Spinosauridae familyasından olan (70-90 milyon yıl önce) Spinosaurus isimli Dinozor âlemini tamamen değiştiren, hem karada hem suda yaşayabilen özellikleri sayesinde çoğu Tyrannosaurus ve Crocodile familyasına çok baş belası olan bir türdür. 14-18 metre arası vücut uzunluğuna, tahmini 4-8 ton arası ağırlığa sahip olan, Tyrannosaurus türüne göre daha çevik ve zeki bir türdür.
Diğer Spinosauridaeler gibi, Spinosaurus da timsahınkine benzeyen uzun ve dar bir kafatasına ve gözlerine yakın burun deliklerine sahipti.
Dişleri, diğer Theropodlarda olduğu gibi kavisli ve bıçak gibi değil, düz ve konikti. Tüm bu özellikler balık avı için uyarlamalardır. Ek olarak, iskeletinin kemikleri, benzer karada yaşayan Theropodlarınkilerden daha kompakt ve daha yoğundu ve bu da su altında yüzme gücü üzerinde daha fazla kontrol sağlamasına izin verdi; bu özellik, bazı araştırmacıların Spinosaurus'un karasal olandan ziyade öncelikle suda yaşayan bir avcı olduğunu iddia etmelerine yol açmıştır.
Genellikle pusu tekniğiyle avlanan bu canlılar suyun altında kalma süreleri ve uzun çene yapısı sayesinde avlarının işini çok hızlı ve ani bir şekilde bitirmişlerdir. Bu yapıları ve avlanma teknikleri sayesinde çoğu Tyrannosaurus türü sürüngene taş çıkartır...
Bu kadar hızlı avlanmalarının ve çevik olmalarının bir diğer sebebi ise, midelerinin asidik ortamının diğer dinozorlara göre daha az PH değerine sahip olması nedeniyle hızlı öğütüm, hızlı sindirim ve emilim sistemi sayesindedir.
Mide bölgelerinde kısmen sindirilmiş balık pulları ve diğer dinozorların kemikleri bulunan başka Spinosauridaeler ve Pterosaurus kemiklerine gömülü Spinosauridae dişler bulunmuştur.
Sürüngenin sırtındaki yelken muhtemelen sıcaklık düzenlemesinden ziyade sosyal gösteriler veya türlerin tanınması içindi. Bazı araştırmacılar, yelkenin aslında su ve lipitleri depolamak için kullanılan bir kambur olduğunu iddia ediyor.

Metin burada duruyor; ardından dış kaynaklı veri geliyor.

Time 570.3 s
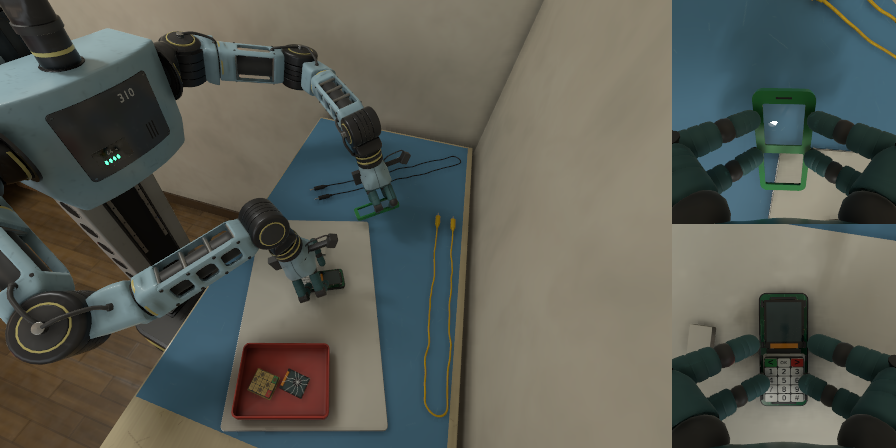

Tabi bunlar sadece bir teori…
Hâlâ Spinosauruslar hakkında yeterli bilgiye sahip olmadığımızın apaçık ortada olması, Spinosaurus hakkında daha fazla bilimsel araştırma ve arkeolojik kazı araştırmalarına neden olmalı…

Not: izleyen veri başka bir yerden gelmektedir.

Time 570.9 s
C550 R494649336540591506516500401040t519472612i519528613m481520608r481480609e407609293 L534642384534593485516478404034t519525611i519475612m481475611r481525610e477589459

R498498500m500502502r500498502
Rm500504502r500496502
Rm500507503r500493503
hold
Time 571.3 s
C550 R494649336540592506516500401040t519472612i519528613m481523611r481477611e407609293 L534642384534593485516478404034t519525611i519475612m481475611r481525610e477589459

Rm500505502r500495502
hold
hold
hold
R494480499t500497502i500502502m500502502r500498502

Birçok bulgu 1944 yılında İngiliz Hava Kuvvetlerinin İkinci Dünya Savaşı’nda Fas ve Mısır’ı bombalaması üzerine çoğu fosil ve kalıntılarının neredeyse tamamının kaybolduğunu gösterse de bazı istisnalar var; Spinosaurus yelken kalıntıları ve birkaç adet diş...
Bu kalıntılar kazılara motivasyon olmuş olsa gerek ki çoğu bölgede halen kazılar devam ediyor ve daha birçok Spinosaurus kalıntısı bulunmayı bekliyor gibi görünüyor.